Why can’t Turkmen feed themselves?

This year, Turkmenistan purchased chicken meat from the Stavropol region for the first time. The transaction amount was 60 thousand dollars, Turkmenportal reports with reference to the Russian publication Pobeda 26.

There are currently about 10 enterprises specializing in the production of chicken meat in the Stavropol region. In the first half of the year they produced more than 181 thousand tons of products.

The main buyers of Stavropol chicken remain China and Saudi Arabia – they account for up to 82% of exports. Deliveries are also being made to the Middle East, Africa, the Maldives and other countries.

Over the seven months of this year, the Stavropol region exported about 66 thousand tons of chicken meat worth more than $135 million. Now Turkmenistan has been added to the list of buyers of products from the Russian agricultural sector.

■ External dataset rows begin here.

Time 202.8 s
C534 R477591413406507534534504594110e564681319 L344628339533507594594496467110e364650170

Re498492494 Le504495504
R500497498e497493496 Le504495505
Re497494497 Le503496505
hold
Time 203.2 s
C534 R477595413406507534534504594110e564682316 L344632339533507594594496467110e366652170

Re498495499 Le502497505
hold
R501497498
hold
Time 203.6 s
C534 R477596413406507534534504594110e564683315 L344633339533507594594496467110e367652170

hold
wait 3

Ashgabat has for many years relied on agriculture as one of the central sources of income, employment and economic sectors, in addition to traditional resource industries. The geographical conditions of the country do not favor Turkmenistan for the extensive development of agriculture – most of the territory is occupied by an uninhabitable desert, however, the example of Israel, Saudi Arabia, the UAE and other climatically similar countries prove that the food problem can be solved with the help of modern technologies and not so large investments.

Thus, the monarchies of the Persian Gulf have adopted the practice of spraying chemical reagents over irrigated lands, which causes rain. Now, in the mountainous, rocky valleys with temperatures of +50 degrees, crops are being harvested again, although not even grass has grown there since the Ice Age.

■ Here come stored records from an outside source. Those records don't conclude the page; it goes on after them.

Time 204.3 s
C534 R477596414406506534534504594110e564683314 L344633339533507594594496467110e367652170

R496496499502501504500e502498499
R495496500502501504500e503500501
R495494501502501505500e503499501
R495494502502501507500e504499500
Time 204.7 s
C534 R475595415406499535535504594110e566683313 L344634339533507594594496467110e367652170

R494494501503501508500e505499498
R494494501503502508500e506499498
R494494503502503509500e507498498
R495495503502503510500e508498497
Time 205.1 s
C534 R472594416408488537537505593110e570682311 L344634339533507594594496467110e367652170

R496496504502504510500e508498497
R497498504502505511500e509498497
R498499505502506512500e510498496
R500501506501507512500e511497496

Israel has created a progressive and at the same time simple system of irrigation of desert lands. Water from the Jordan River fills the earth with moisture, turning incredibly hot Palestine into blooming gardens.

However, the key aspect that can assess the effectiveness of such changes is economic. In developed countries, such as France, the share of the agricultural sector accounts for no more than 3 percent of GDP. In developing countries like Brazil – 8 percent, in general for this category of countries the acceptable figure should not exceed 10 percent, depending on the geography and existing resources that form the basis of the economy.

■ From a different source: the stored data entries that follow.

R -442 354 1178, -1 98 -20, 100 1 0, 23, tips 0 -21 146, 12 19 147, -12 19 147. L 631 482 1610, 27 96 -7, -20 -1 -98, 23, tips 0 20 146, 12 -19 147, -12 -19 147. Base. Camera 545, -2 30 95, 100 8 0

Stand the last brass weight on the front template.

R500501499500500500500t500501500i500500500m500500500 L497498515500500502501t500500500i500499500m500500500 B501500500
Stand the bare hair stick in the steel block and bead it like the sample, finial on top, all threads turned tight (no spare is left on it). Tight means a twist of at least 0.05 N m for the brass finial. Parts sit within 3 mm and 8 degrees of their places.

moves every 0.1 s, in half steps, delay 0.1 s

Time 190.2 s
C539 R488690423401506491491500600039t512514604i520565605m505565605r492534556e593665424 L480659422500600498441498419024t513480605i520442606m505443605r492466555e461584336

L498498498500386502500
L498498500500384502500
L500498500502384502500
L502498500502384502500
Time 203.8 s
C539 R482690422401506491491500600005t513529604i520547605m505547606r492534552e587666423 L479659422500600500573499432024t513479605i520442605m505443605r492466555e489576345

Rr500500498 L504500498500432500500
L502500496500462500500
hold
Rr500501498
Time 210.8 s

A high percentage of agriculture in the economy is a sign of backward third world countries that, for various reasons, are in deep crisis of the decade. Thus, Sudan, which has some of the largest arable land and black soil in the world, receives 28 percent of its GDP from the agricultural sector. It is important that the country has been in a state of permanent war for almost 70 years since independence.

What is the situation in Turkmenistan, and to which group of countries can the once prosperous republic with huge potential for domestic investment capital from oil and gas revenues be classified? Over the decades of Berdymukhammedov’s regime, the situation has not changed at all, but only worsened. More than 12 percent of Turkmenistan’s GDP comes from the agricultural industry; the sector employs up to 50 percent of the country’s entire workforce (that is, the working population).

This can truly be called a disaster – while citizens of geographically similar Emirates from birth receive thousands of dollars in start-up capital, free housing in their homeland and education in the best European universities, Turkmen citizens go to the same Emirates to engage in agriculture for pennies – or languish in poverty in their own country, growing crops using primitive methods. Although they could be in the place of the sheikhs who became rich.

Minimal investments by the Turkmen authorities in the agricultural sector could improve both labor productivity and income – both of the population and the state budget. But, obviously, Ashgabat would be sorry for even an extra tenge for such purposes. The Berdymukhammedov family’s 17 years in power was more than enough to reform one of the main sectors of the country’s economy, and if this did not happen, then the situation will not change as long as the regime remains in power.